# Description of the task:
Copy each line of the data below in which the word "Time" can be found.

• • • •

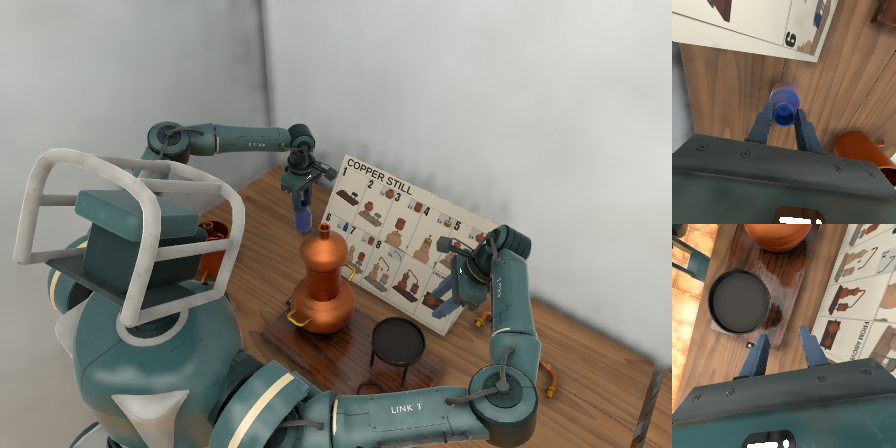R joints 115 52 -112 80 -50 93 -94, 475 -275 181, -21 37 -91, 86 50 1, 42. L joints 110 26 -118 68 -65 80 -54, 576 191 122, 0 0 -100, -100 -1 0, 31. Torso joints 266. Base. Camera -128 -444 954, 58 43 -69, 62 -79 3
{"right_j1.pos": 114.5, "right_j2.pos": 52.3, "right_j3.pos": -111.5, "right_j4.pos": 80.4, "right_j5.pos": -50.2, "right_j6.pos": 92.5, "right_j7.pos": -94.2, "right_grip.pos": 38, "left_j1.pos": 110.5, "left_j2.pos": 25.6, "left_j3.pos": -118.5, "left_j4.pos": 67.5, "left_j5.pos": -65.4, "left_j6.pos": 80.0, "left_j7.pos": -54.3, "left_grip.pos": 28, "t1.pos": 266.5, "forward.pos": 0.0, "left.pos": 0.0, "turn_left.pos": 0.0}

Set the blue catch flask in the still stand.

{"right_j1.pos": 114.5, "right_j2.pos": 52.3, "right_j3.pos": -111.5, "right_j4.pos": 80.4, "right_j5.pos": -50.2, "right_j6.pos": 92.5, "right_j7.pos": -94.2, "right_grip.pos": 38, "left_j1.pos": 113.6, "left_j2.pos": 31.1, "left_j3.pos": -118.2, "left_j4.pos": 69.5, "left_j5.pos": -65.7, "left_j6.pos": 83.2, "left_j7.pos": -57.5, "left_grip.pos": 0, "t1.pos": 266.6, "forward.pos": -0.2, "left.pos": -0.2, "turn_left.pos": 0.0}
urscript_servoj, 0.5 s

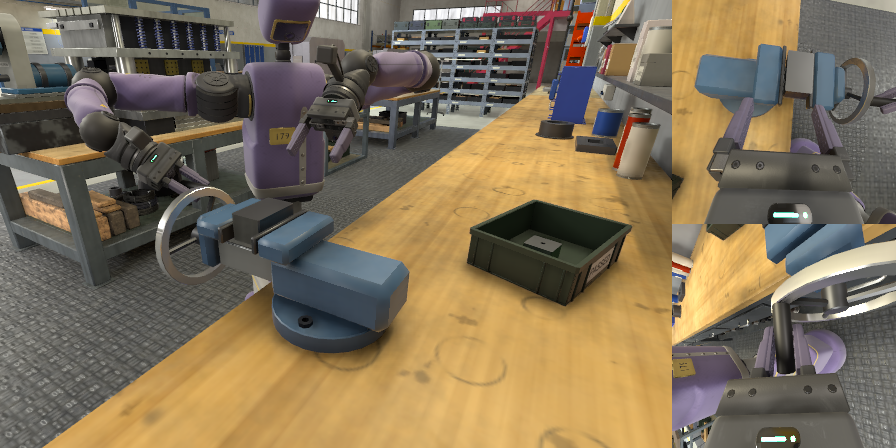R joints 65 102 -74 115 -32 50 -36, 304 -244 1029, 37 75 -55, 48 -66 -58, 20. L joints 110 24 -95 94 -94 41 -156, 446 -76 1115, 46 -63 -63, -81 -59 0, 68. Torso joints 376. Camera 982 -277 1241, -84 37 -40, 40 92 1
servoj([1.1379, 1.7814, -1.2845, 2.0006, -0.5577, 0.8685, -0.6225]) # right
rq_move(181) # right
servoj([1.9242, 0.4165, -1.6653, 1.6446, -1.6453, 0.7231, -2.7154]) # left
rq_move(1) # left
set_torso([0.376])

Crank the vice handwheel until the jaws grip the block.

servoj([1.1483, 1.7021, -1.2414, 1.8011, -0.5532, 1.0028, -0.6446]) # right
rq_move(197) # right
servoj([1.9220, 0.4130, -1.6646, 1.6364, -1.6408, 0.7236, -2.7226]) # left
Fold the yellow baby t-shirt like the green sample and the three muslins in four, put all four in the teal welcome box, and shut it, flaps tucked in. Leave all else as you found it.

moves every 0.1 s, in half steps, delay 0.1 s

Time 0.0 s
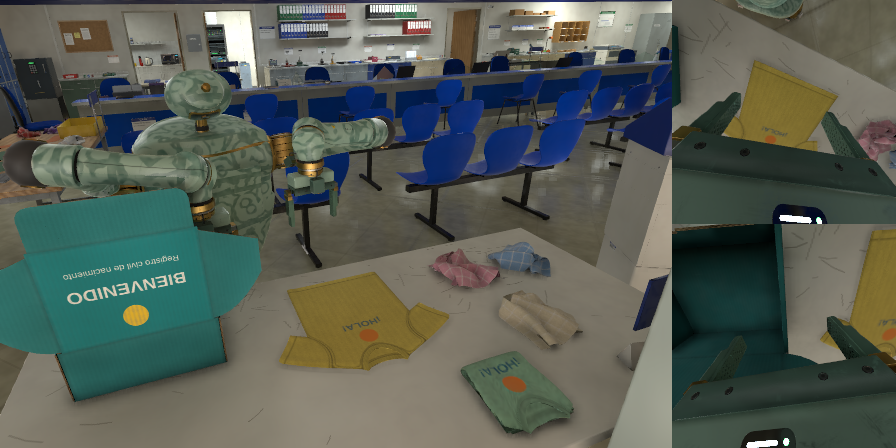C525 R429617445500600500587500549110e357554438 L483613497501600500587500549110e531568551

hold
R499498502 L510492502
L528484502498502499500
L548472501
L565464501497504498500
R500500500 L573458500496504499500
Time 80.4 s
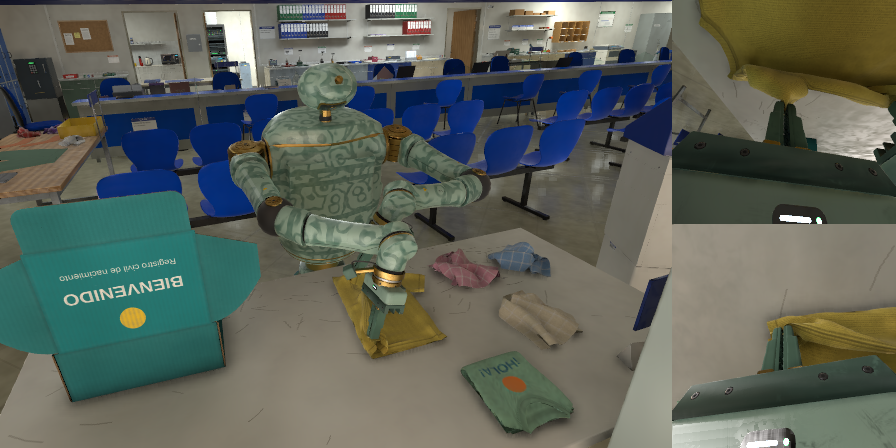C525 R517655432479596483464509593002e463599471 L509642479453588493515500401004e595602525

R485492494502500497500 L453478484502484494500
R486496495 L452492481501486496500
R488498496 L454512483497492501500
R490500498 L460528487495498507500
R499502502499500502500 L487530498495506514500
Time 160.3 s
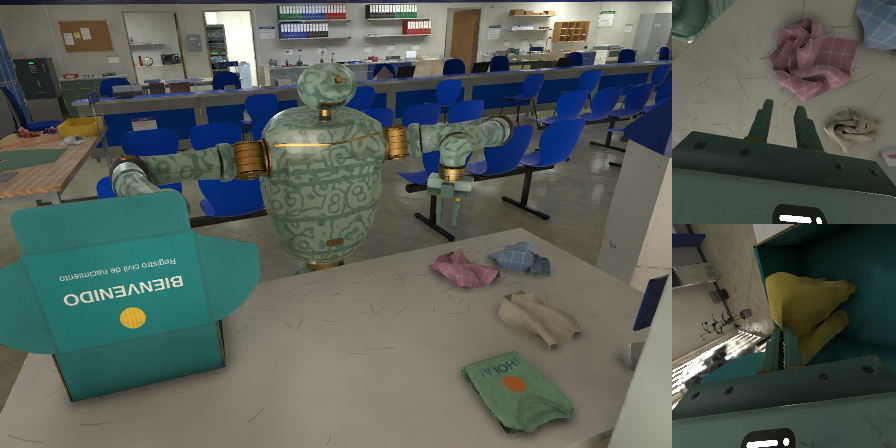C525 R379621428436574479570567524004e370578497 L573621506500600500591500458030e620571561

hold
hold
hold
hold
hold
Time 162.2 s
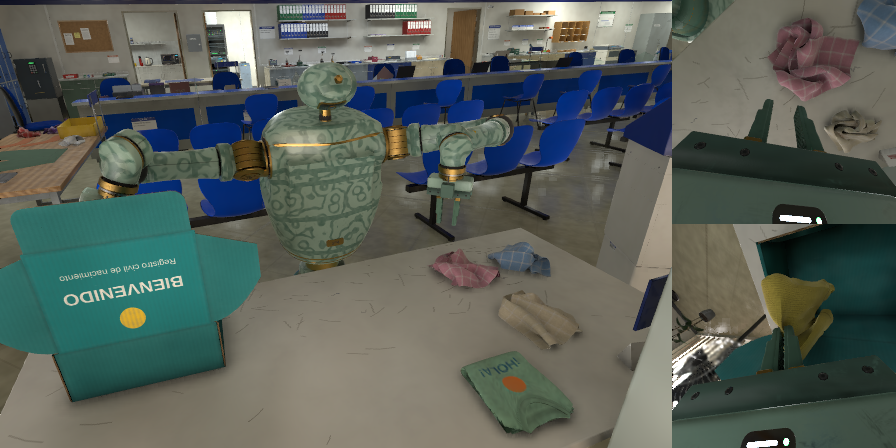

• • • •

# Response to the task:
Time 0.0 s
Time 80.4 s
Time 160.3 s
Time 162.2 s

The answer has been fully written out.